Nobel was a pacifist throughout his life. He despised the fact that the world identified him as an immoral man who profited from the development of violent tools capable of death and injury. Near the end of his life, having no descendents, he decided to leave his wealth in the form of a fund that would award prizes to those “… who, during the preceding year, shall have conferred the greatest benefit on mankind …” in chemistry, physics, medicine and literature. He also specified an award to “… the person who shall have done the most or the best work to promote fraternity between nations, for the abolition or reduction of standing armies and for the holding and promotion of peace congresses …,” the award for which Gore was honored.

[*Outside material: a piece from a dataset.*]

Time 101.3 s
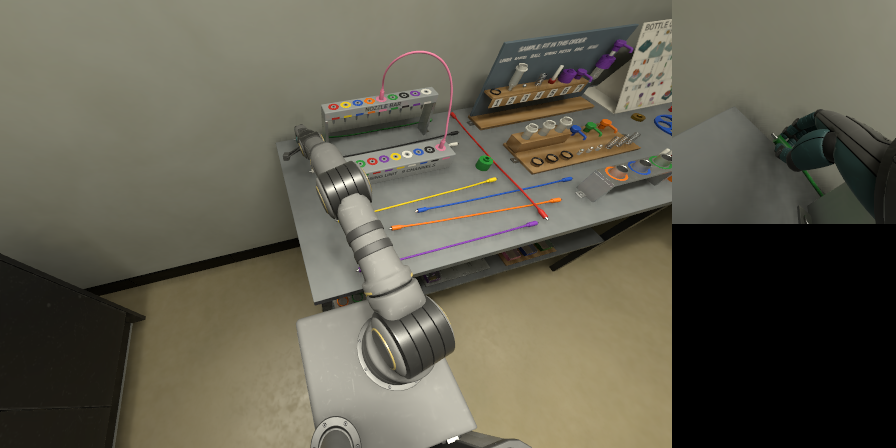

The Office of Historic Preservation of the California Department of Parks and Recreation designated the first location of the Giant Powder Company in Glen Canyon as California Historical Landmark Number 1002 in May 1991. The description can be viewed here (scroll down to No. 1002). Newspaper accounts of the November 1869 explosion note the location to be “… near the base of a large hill …” and “… near the old county road to San Jose …” (now Interstate 280) and “… nearly half way between St. Maryʼs College and the Industrial School,” (now St. Maryʼs Park off Mission Street and City College, respectively). In History of the Explosives Industry in America, first published in 1927, the location of the factory is narrowed to the location of the current Glen Park recreation center and playground, “… in the Park Terrace section west of Burnside Avenue between Chenery Street and Bosworth Street …,” a description that would place it in the baseball field. A grainy photograph that accompanies this proposed location makes it impossible to decipher its true location. However, the authors purport the location is substantiated by a May 1927 letter from F.W. Wallace of San Francisco, who had made several trips to the factory in his youth.
A recent episode of “Eye on the Bay” (CBS5) noted the plaque for the landmark could not be located. While permission was granted by the San Francisco Landmarks Preservation Advisory Board to allow the nomination of City property as a landmark in January 1991, a concerted effort was never undertaken to place a plaque at the physical location. According to the State Office of Historic Preservation (as of May 2006), an official plaque could be placed at the site for $2,875 plus tax and a $100 freight charge. It is not clear what is included besides the plaque, including installation, and whether it includes signage directing passersby to the area. It also not does include the cost of plaque maintenance.
Our cultural values have changed dramatically in the past 140 years and we generally now want to protect rather than tame nature. It is clear how the inventions of Alfred Nobel and the accumulation of wealth that ensued established the most prestigious award in the world—the Nobel Prize. However, given the nature of the history of dynamite, some residents may consider the local association our own “inconvenient truth.” Community discussion is warranted and, in the end, the residents of Glen Park should be responsible for the decision of whether placement of a plaque is appropriate.